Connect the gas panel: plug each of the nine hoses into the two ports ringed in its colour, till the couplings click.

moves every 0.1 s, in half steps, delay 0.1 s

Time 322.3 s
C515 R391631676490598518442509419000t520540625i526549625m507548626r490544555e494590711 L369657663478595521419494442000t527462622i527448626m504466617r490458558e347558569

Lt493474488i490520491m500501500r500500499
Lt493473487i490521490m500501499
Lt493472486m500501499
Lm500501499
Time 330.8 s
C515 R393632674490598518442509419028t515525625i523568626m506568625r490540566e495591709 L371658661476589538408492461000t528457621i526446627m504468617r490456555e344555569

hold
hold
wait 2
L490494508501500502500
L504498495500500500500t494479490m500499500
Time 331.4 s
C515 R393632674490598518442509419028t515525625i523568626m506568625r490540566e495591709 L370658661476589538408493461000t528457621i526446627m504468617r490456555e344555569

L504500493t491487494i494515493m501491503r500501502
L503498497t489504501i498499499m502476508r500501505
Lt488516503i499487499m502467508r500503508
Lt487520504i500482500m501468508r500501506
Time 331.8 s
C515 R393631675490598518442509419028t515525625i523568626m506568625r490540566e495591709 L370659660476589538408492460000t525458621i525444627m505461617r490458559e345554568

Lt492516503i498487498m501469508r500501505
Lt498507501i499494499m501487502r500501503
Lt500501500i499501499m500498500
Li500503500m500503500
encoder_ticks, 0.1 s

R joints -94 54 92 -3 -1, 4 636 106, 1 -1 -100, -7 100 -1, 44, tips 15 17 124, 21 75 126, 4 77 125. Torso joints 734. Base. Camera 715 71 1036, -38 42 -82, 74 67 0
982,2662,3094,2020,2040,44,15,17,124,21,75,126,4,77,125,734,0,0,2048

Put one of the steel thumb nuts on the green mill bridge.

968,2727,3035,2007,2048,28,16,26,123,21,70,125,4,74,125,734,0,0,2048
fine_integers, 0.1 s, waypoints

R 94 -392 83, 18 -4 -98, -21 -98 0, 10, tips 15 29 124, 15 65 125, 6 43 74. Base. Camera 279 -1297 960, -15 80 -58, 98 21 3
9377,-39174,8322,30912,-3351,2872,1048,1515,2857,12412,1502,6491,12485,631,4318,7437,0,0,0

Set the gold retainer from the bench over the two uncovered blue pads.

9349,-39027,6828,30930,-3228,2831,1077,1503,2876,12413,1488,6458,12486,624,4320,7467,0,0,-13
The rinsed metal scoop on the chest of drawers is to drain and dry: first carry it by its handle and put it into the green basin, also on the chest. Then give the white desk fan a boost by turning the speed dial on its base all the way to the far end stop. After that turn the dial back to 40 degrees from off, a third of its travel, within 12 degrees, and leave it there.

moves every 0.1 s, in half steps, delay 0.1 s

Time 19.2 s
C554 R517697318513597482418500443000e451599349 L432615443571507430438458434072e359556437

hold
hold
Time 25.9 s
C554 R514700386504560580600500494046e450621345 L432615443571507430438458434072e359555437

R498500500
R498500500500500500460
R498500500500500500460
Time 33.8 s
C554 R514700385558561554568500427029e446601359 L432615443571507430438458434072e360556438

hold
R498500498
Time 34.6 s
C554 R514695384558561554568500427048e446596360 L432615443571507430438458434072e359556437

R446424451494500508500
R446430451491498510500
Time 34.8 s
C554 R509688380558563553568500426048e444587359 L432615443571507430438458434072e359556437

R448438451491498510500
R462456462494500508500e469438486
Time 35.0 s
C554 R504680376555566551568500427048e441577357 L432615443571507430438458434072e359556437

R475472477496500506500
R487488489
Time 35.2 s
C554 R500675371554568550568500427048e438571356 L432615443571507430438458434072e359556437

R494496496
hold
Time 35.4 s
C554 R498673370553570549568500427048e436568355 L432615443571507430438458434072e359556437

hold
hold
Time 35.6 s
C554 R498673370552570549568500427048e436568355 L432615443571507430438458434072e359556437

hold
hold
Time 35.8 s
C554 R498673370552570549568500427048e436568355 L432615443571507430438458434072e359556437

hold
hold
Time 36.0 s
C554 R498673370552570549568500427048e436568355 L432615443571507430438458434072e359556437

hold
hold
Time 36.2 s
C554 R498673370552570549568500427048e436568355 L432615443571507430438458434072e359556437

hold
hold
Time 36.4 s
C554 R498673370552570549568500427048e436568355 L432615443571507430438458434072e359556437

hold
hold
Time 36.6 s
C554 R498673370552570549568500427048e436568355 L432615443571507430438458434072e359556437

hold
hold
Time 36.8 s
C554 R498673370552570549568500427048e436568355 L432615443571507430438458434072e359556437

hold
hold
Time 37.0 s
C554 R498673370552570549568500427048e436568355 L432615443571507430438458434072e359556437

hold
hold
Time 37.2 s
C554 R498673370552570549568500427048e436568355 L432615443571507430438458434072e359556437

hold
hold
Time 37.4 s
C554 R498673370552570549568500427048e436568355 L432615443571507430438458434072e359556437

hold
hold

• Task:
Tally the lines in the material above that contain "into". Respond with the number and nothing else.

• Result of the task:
2